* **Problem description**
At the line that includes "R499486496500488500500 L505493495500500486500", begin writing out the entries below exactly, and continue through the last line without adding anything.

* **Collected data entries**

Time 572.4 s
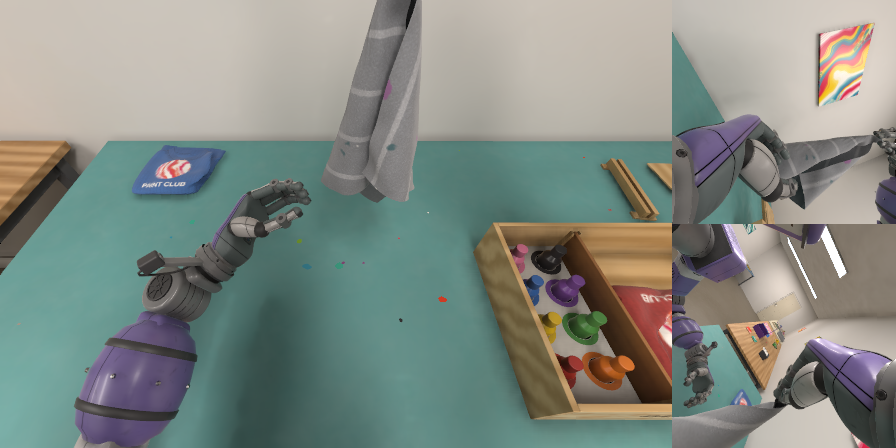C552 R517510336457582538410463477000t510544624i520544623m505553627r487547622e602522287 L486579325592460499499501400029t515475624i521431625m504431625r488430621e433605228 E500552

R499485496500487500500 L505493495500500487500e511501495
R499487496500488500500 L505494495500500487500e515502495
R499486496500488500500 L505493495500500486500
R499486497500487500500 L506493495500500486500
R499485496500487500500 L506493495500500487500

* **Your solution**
R499486496500488500500 L505493495500500486500
R499486497500487500500 L506493495500500486500
R499485496500487500500 L506493495500500487500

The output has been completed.